`pyts.bag_of_words`.BagOfWords¶

class `pyts.bag_of_words.``BagOfWords`(window_size=0.1, window_step=1, numerosity_reduction=True)[source]

Transform time series into bag of words.

Parameters: window_size : int or float (default = 0.1) Size of the sliding window (i.e. the size of each word). If float, it represents the percentage of the size of each time series and must be between 0 and 1. The window size will be computed as `ceil(window_size * n_timestamps)`. window_step : int or float (default = 1) Step of the sliding window.
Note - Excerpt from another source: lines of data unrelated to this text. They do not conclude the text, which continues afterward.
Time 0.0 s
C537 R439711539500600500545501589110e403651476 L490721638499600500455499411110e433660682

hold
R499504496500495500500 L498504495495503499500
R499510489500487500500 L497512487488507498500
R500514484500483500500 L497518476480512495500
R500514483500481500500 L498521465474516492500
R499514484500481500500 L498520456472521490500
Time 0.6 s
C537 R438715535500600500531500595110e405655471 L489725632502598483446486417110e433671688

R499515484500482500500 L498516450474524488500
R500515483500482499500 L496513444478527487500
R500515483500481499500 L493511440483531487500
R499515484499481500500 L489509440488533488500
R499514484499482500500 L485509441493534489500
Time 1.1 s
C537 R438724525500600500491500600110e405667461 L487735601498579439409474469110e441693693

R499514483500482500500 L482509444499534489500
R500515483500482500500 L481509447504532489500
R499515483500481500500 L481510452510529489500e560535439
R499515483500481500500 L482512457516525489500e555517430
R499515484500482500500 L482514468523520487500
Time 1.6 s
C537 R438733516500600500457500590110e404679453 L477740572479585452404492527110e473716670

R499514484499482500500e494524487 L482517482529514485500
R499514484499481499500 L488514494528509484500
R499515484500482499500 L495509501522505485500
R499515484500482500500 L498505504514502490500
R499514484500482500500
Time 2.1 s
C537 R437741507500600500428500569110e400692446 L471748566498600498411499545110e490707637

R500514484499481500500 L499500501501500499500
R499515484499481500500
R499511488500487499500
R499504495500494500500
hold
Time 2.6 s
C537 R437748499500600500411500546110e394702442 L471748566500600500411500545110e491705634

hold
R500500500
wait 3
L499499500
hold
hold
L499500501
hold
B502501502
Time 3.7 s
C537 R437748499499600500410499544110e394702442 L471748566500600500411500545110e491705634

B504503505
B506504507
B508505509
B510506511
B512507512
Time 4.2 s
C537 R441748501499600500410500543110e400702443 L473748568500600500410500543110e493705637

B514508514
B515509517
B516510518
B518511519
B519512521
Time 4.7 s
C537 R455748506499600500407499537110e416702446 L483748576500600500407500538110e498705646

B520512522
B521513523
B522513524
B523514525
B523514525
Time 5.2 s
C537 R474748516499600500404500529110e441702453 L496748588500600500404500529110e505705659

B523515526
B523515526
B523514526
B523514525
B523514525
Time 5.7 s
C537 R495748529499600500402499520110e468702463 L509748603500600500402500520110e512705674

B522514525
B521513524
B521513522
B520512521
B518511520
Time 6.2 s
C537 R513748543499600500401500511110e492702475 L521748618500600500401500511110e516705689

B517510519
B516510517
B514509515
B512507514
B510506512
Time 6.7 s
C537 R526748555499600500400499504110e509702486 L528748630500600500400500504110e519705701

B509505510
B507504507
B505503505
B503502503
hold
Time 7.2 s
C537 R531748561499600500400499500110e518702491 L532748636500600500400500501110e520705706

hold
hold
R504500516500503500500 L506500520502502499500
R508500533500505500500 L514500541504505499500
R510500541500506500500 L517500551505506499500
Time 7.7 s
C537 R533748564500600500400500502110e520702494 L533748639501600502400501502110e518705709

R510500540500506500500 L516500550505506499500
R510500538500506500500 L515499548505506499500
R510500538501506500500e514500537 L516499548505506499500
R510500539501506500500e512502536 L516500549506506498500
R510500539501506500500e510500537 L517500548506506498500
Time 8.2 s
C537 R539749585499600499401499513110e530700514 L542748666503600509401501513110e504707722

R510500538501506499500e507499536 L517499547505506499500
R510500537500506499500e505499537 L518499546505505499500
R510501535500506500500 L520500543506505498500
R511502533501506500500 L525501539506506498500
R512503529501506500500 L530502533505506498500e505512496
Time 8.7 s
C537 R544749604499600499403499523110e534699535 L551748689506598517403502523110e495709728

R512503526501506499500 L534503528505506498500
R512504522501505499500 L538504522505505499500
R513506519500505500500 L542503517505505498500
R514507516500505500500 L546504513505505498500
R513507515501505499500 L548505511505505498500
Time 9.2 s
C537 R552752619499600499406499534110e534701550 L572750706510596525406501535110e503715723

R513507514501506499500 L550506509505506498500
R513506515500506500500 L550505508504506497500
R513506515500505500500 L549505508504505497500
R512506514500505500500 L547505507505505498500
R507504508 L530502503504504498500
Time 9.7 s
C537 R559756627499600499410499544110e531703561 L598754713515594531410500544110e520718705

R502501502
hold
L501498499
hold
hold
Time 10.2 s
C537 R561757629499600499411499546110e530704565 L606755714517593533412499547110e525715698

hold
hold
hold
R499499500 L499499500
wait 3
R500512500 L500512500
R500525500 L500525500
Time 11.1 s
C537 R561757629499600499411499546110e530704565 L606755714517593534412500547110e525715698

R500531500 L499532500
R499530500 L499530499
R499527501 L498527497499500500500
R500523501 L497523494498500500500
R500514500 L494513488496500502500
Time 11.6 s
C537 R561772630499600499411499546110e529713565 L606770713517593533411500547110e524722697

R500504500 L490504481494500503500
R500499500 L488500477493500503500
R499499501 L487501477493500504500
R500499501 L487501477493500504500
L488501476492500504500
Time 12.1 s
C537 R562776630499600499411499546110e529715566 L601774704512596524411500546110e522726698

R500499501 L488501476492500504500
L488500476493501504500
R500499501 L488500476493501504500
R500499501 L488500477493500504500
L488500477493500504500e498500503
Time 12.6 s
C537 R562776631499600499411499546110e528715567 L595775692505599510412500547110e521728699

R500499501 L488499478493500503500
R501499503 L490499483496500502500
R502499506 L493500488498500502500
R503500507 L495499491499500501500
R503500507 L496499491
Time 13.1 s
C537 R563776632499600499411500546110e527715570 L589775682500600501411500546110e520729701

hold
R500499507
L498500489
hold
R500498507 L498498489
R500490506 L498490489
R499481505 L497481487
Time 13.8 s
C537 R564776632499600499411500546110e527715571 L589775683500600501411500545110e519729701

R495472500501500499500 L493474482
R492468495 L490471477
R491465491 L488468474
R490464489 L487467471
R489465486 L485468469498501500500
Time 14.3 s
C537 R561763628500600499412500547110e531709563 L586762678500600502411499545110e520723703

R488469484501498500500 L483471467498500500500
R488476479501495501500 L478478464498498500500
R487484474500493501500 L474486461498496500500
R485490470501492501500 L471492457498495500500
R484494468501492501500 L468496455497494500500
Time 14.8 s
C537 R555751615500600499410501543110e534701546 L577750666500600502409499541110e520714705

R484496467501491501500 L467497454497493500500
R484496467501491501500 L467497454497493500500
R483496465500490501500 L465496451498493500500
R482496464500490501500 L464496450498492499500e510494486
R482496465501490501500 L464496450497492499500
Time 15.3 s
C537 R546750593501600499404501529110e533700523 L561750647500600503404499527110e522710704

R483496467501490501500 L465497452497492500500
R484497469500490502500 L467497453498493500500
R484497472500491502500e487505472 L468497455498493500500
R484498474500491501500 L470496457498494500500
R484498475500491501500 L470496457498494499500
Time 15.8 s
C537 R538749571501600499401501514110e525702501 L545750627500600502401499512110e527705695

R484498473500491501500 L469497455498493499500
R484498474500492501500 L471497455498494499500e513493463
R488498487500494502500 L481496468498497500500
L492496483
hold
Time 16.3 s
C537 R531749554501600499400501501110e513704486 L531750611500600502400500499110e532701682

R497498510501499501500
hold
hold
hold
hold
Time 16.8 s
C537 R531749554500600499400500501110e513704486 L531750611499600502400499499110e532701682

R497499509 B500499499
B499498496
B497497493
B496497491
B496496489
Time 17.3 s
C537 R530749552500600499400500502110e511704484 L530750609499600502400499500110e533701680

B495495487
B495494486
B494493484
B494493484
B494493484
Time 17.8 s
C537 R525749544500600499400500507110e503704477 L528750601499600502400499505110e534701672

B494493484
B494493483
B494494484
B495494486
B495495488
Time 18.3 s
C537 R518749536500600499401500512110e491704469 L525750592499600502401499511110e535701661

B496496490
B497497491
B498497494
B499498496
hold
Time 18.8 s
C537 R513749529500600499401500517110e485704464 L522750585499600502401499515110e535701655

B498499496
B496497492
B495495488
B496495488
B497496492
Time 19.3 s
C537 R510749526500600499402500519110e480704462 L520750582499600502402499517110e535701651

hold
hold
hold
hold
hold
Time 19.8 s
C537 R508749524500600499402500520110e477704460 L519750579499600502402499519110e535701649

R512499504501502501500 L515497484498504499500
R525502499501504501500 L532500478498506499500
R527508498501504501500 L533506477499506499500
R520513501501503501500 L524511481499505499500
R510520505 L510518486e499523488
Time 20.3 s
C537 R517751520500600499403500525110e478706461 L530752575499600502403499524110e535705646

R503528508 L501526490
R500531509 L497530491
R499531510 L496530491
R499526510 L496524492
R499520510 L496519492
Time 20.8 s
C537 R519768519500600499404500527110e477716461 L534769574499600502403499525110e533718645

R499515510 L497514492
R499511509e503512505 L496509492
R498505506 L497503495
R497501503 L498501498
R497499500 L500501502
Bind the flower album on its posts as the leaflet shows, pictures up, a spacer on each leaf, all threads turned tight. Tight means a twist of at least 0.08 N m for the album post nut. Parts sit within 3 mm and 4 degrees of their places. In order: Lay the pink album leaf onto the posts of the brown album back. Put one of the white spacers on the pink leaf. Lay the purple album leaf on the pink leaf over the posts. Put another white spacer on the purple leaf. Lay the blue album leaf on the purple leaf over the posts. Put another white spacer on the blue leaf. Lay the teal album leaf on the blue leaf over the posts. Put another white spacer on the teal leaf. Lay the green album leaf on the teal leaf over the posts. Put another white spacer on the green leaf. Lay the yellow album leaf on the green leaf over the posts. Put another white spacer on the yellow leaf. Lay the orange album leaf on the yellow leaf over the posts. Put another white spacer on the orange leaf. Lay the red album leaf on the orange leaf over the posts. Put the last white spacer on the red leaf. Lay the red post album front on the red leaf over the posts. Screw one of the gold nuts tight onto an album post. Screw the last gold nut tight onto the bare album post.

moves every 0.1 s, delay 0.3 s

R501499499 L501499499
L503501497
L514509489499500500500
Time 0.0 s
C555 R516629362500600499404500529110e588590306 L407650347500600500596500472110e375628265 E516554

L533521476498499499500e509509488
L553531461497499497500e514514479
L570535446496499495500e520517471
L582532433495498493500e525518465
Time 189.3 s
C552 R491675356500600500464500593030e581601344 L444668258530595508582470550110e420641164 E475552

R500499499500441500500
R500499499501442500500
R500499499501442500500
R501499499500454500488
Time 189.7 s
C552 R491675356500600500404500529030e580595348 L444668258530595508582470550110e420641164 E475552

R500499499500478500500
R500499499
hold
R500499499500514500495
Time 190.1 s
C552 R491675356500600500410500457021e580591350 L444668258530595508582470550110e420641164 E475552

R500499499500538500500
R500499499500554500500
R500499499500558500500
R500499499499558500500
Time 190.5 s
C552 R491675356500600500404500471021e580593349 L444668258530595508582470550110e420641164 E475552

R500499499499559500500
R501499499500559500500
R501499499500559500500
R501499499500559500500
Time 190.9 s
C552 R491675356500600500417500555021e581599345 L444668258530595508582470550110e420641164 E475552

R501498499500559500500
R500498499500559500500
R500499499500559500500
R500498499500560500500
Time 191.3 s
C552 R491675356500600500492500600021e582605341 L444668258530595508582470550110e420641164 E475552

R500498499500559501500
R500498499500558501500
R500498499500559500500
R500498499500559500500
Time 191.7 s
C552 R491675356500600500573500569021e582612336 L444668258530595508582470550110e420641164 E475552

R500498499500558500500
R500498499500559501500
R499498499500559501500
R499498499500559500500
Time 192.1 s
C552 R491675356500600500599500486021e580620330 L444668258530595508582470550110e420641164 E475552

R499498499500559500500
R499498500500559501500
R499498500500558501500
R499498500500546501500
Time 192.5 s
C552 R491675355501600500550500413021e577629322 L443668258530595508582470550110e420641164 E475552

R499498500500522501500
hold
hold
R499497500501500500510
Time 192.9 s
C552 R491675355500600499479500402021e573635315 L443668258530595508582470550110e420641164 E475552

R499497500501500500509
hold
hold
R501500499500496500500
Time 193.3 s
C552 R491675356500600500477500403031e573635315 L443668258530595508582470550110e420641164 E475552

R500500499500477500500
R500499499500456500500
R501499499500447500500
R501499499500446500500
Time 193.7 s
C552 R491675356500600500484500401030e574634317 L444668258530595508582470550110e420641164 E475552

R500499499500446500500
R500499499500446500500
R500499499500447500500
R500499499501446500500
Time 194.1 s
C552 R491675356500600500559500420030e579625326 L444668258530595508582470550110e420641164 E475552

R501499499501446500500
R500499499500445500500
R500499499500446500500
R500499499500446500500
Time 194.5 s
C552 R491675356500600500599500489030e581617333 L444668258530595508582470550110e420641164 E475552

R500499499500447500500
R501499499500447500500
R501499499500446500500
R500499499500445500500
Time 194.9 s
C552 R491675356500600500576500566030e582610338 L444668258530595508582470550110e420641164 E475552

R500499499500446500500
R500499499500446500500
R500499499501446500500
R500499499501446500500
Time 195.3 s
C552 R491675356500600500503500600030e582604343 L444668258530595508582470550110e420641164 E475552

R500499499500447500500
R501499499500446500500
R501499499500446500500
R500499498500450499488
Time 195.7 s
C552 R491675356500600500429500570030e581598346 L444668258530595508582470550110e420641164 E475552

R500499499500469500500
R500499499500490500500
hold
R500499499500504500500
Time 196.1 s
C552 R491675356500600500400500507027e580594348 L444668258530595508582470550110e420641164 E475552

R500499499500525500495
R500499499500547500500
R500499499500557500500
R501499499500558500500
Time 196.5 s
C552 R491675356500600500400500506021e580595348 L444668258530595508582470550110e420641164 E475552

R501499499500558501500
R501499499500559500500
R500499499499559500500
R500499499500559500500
If float, it represents the percentage of the size of each time series and must be between 0 and 1. The window size will be computed as `ceil(window_step * n_timestamps)`. numerosity_reduction : bool (default = True) If True, delete sample-wise all but one occurence of back to back identical occurences of the same words.

Examples

```>>> from pyts.bag_of_words import BagOfWords
>>> X = [['a', 'a', 'b', 'a', 'b', 'b', 'b', 'b', 'a'],
...      ['a', 'b', 'c', 'c', 'c', 'c', 'a', 'a', 'c']]
>>> bow = BagOfWords(window_size=2)
>>> print(bow.transform(X))
['aa ab ba ab bb ba' 'ab bc cc ca aa ac']
>>> bow = BagOfWords(window_size=2, numerosity_reduction=False)
>>> print(bow.transform(X))
['aa ab ba ab bb bb bb ba' 'ab bc cc cc cc ca aa ac']
```

Methods

 `__init__`(self[, window_size, window_step, …]) Initialize self. `fit`(self[, X, y]) Pass. `fit_transform`(self, X[, y]) Fit to data, then transform it. `get_params`(self[, deep]) Get parameters for this estimator. `set_params`(self, \*\*params) Set the parameters of this estimator. `transform`(self, X) Transform time series into sequences of words.
`__init__`(self, window_size=0.1, window_step=1, numerosity_reduction=True)[source]

Initialize self. See help(type(self)) for accurate signature.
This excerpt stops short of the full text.